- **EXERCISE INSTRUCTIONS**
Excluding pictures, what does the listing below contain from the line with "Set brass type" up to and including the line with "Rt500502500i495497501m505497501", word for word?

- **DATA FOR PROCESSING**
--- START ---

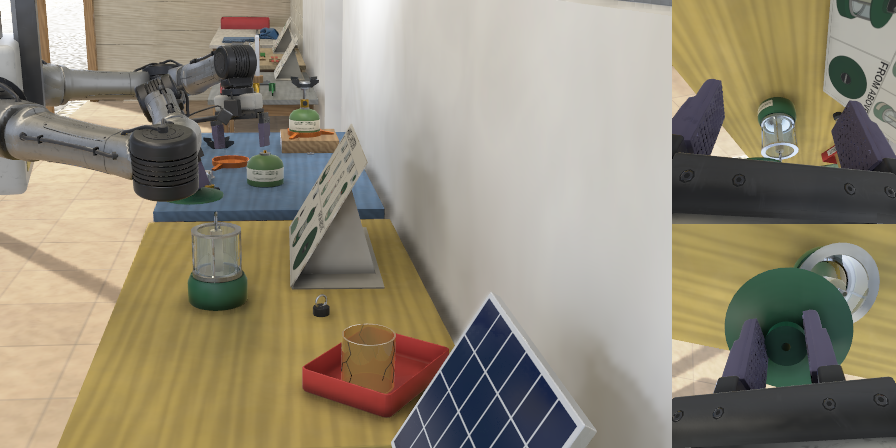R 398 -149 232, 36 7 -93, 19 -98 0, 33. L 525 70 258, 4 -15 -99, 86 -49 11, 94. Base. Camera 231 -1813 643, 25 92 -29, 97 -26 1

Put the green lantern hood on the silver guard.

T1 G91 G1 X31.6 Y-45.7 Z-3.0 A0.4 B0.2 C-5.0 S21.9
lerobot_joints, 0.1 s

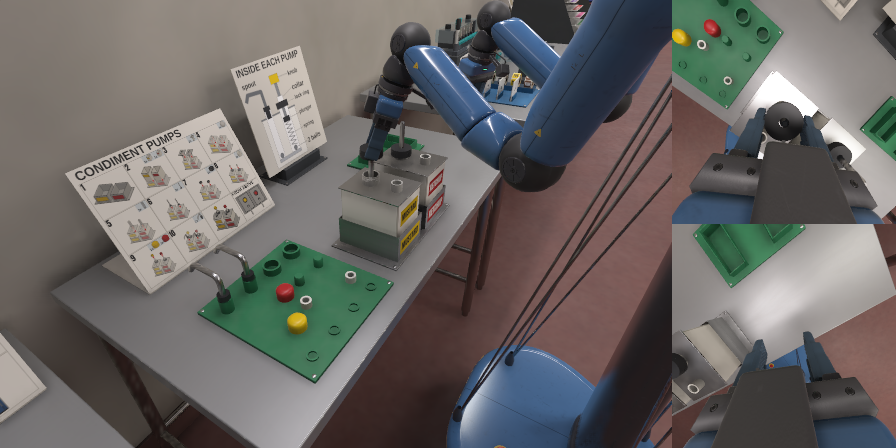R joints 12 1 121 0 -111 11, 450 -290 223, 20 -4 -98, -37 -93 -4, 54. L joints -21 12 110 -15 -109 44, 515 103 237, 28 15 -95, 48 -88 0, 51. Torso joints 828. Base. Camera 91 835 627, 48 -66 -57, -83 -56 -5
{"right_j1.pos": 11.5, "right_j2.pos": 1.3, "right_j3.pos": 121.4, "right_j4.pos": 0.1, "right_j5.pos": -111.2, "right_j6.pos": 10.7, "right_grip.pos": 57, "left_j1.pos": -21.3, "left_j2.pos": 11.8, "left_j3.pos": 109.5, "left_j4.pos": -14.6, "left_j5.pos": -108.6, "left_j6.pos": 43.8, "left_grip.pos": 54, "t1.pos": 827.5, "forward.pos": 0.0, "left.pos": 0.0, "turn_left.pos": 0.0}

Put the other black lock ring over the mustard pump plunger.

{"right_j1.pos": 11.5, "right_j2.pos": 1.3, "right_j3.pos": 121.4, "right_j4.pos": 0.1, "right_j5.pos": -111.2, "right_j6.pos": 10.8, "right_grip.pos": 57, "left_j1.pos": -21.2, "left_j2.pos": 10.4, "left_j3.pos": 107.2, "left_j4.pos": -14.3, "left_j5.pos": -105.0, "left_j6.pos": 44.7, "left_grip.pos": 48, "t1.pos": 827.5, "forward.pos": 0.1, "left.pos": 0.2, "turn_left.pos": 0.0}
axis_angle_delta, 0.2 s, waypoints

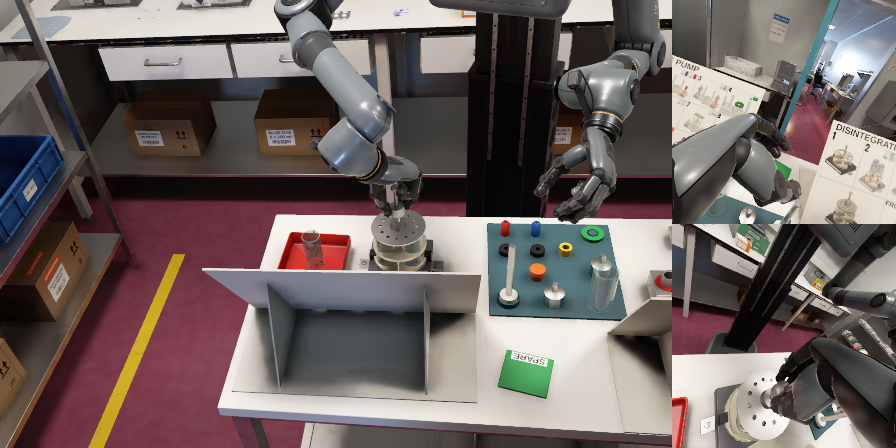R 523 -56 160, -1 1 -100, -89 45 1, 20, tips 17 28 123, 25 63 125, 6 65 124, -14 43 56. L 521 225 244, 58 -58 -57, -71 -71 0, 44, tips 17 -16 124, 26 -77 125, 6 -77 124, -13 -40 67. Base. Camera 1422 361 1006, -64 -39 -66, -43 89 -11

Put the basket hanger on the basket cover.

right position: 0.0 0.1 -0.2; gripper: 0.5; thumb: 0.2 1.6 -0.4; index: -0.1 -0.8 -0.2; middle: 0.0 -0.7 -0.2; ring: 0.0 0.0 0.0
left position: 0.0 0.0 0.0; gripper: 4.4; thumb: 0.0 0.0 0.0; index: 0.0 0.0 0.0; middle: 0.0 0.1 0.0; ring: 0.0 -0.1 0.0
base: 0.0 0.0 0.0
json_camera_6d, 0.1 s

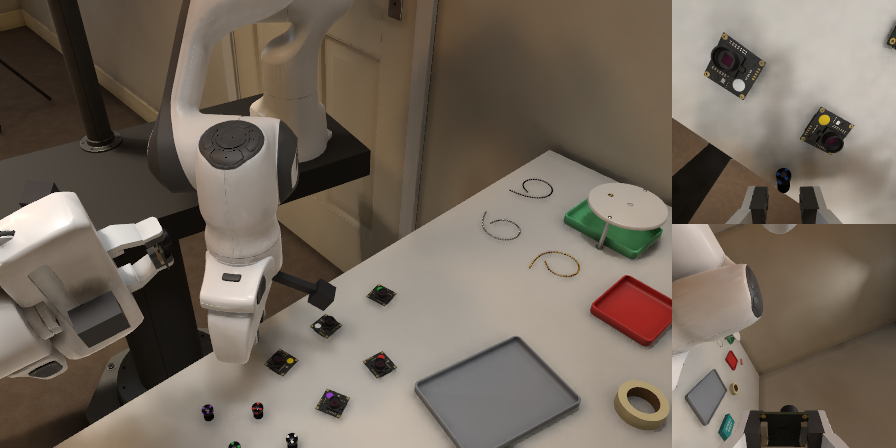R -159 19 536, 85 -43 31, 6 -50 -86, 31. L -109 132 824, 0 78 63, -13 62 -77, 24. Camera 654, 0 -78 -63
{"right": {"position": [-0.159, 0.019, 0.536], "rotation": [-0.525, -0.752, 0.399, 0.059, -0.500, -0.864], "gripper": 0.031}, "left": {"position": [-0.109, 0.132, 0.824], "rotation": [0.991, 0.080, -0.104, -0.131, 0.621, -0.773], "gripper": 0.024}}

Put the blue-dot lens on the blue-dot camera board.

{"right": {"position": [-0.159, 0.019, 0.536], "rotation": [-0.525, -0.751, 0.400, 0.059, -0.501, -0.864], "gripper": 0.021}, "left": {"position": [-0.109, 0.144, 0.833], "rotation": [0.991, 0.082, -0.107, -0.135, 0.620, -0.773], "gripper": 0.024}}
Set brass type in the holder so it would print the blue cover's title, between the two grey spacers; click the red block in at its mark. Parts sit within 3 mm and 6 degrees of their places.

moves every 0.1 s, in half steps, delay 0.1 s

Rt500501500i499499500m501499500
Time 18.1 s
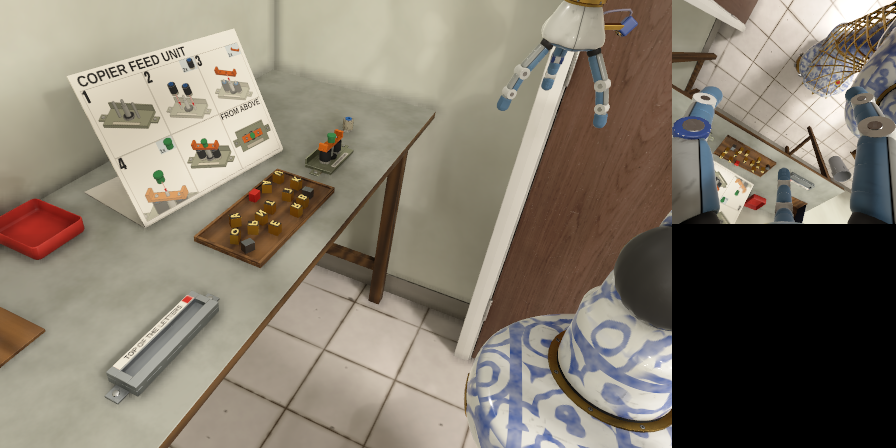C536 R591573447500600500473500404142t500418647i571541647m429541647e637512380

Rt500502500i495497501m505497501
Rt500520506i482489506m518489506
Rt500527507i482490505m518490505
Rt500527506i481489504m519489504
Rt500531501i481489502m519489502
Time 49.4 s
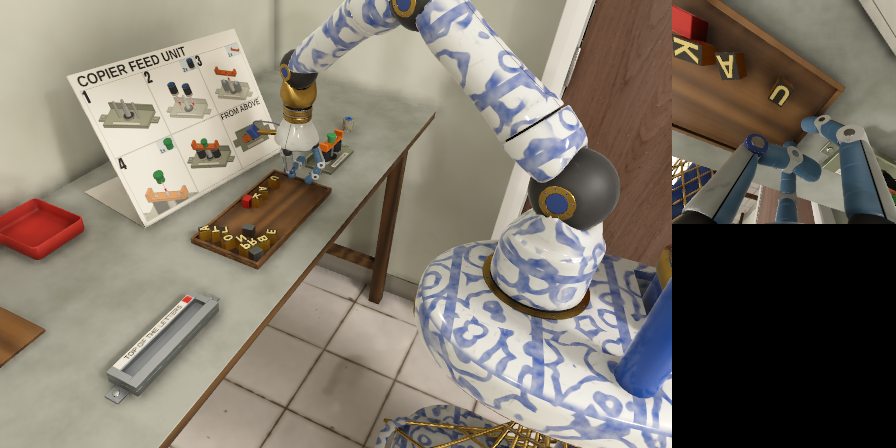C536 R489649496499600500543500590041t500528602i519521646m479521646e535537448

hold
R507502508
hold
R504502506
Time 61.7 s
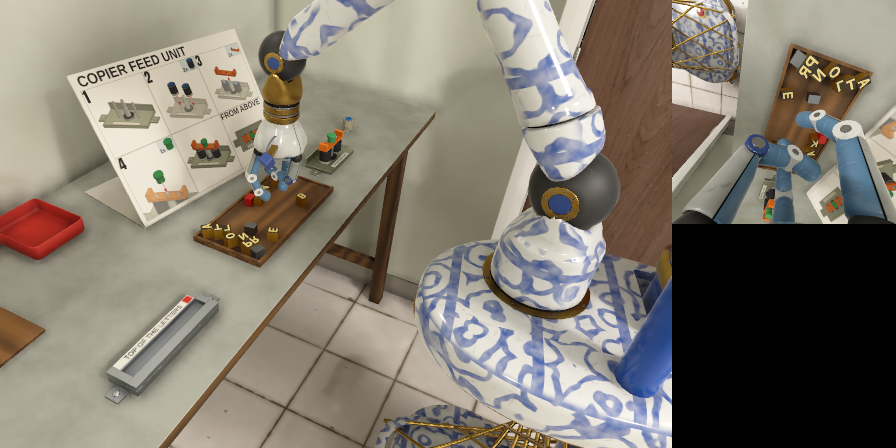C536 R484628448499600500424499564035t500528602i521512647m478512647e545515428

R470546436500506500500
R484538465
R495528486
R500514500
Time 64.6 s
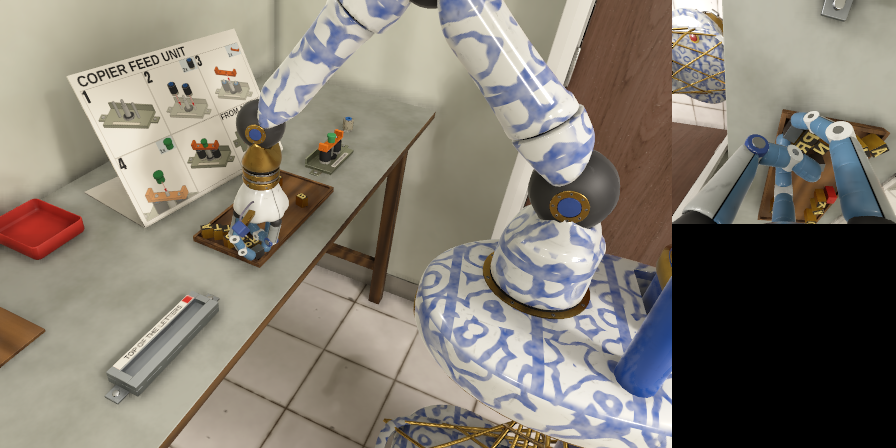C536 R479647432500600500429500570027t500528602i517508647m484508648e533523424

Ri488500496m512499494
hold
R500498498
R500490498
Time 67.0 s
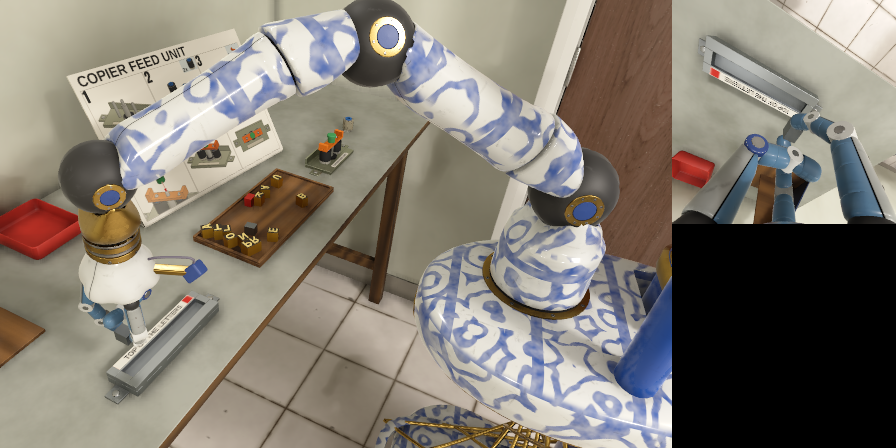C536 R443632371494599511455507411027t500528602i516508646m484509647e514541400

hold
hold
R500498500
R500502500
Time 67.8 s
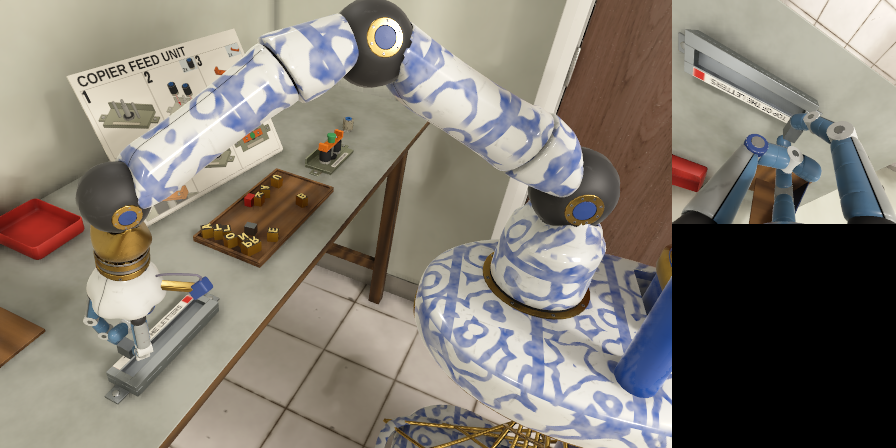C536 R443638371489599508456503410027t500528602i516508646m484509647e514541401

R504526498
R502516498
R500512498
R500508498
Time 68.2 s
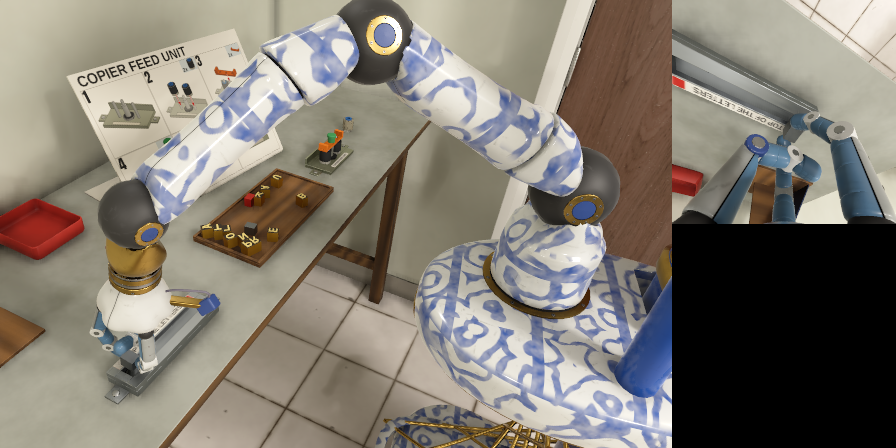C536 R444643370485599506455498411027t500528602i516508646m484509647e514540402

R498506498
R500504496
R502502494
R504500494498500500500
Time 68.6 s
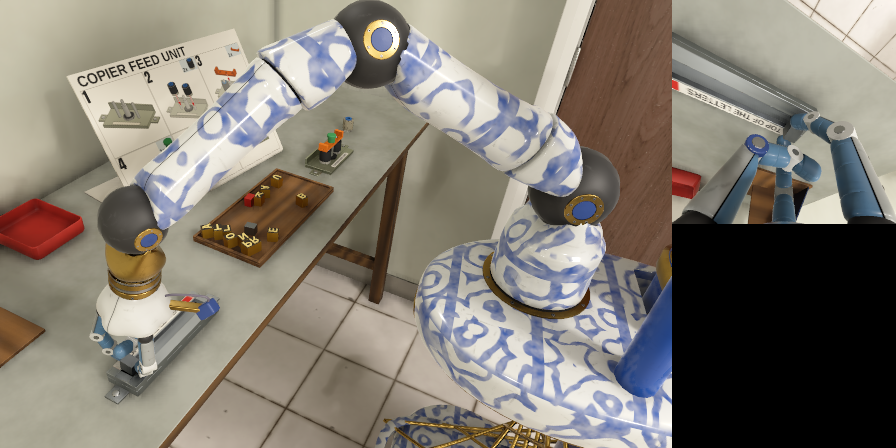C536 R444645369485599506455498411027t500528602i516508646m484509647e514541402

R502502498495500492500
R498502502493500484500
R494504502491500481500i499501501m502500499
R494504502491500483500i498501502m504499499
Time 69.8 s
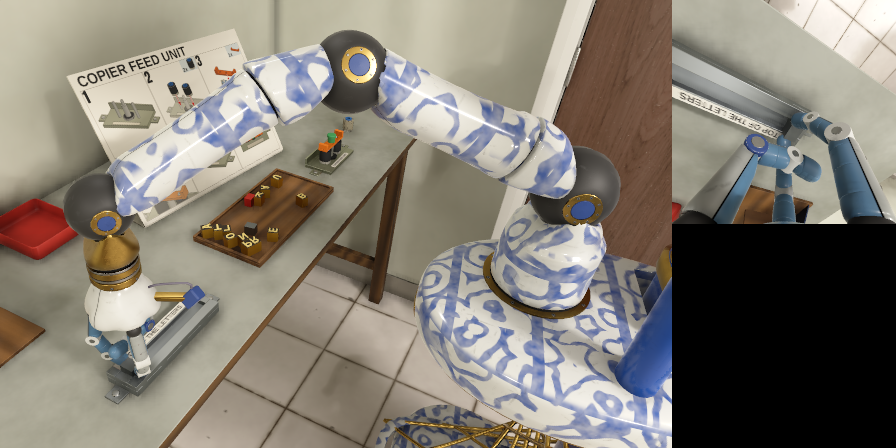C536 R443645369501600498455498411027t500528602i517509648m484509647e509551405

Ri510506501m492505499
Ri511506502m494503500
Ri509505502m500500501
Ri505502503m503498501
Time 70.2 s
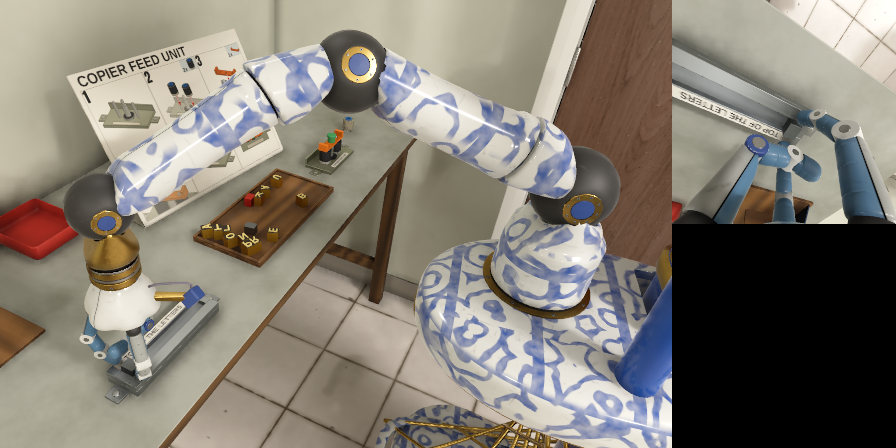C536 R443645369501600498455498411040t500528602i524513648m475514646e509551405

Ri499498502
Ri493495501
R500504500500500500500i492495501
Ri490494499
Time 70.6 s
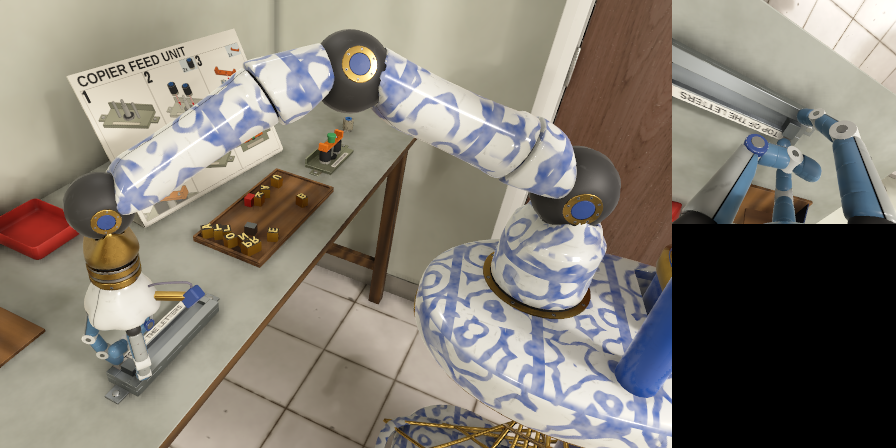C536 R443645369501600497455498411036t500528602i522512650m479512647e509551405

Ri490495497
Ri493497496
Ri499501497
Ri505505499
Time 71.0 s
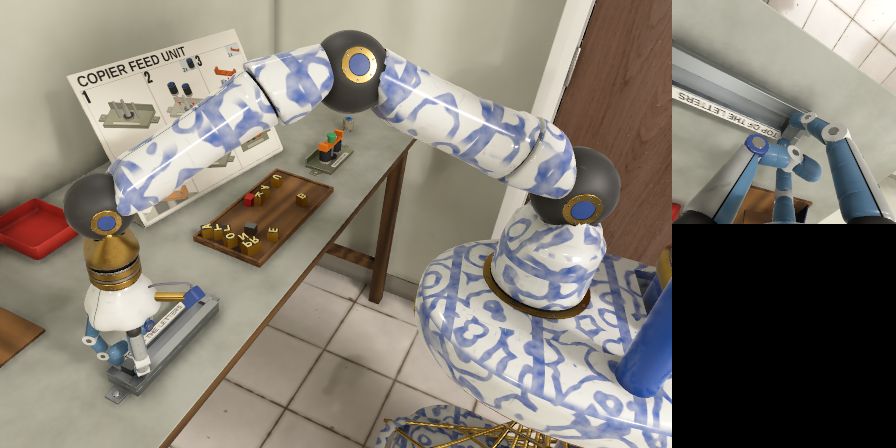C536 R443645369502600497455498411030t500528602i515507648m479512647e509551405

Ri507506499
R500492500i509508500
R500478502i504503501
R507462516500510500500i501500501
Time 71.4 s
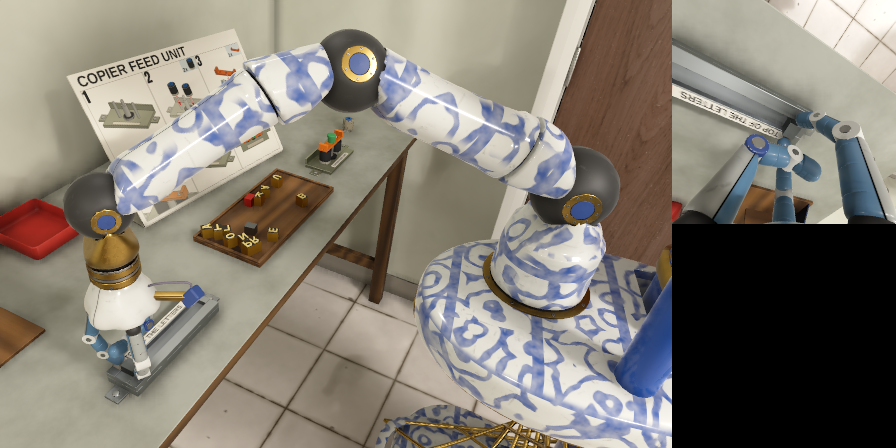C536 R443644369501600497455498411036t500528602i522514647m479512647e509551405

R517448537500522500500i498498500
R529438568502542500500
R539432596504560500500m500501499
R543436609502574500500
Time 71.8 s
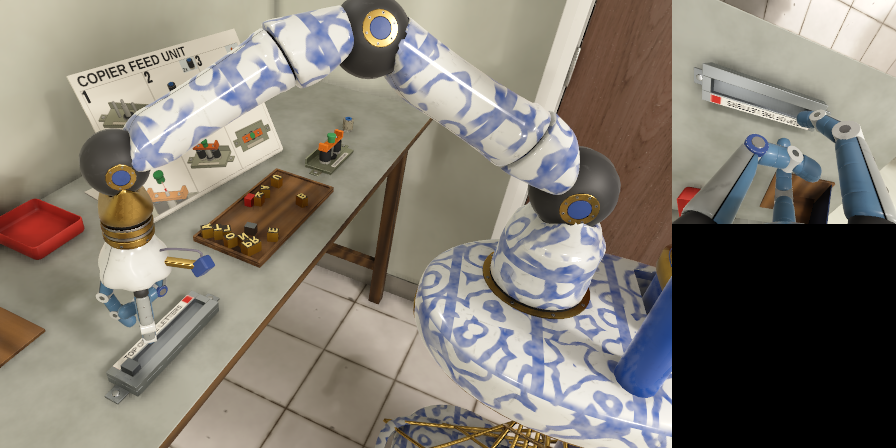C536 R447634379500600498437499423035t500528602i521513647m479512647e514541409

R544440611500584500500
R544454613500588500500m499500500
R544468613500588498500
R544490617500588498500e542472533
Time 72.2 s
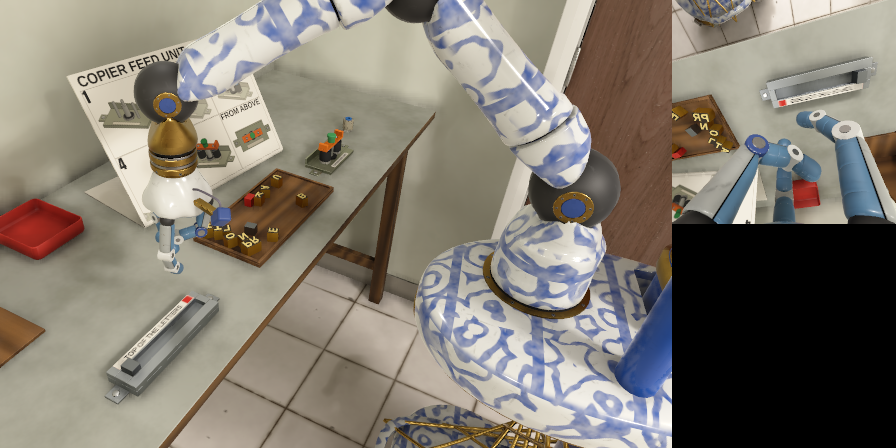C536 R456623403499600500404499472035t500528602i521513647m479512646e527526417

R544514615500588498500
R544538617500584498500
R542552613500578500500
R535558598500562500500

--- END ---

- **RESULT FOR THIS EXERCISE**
Set brass type in the holder so it would print the blue cover's title, between the two grey spacers; click the red block in at its mark. Parts sit within 3 mm and 6 degrees of their places.

moves every 0.1 s, in half steps, delay 0.1 s

Rt500501500i499499500m501499500
Time 18.1 s
C536 R591573447500600500473500404142t500418647i571541647m429541647e637512380

Rt500502500i495497501m505497501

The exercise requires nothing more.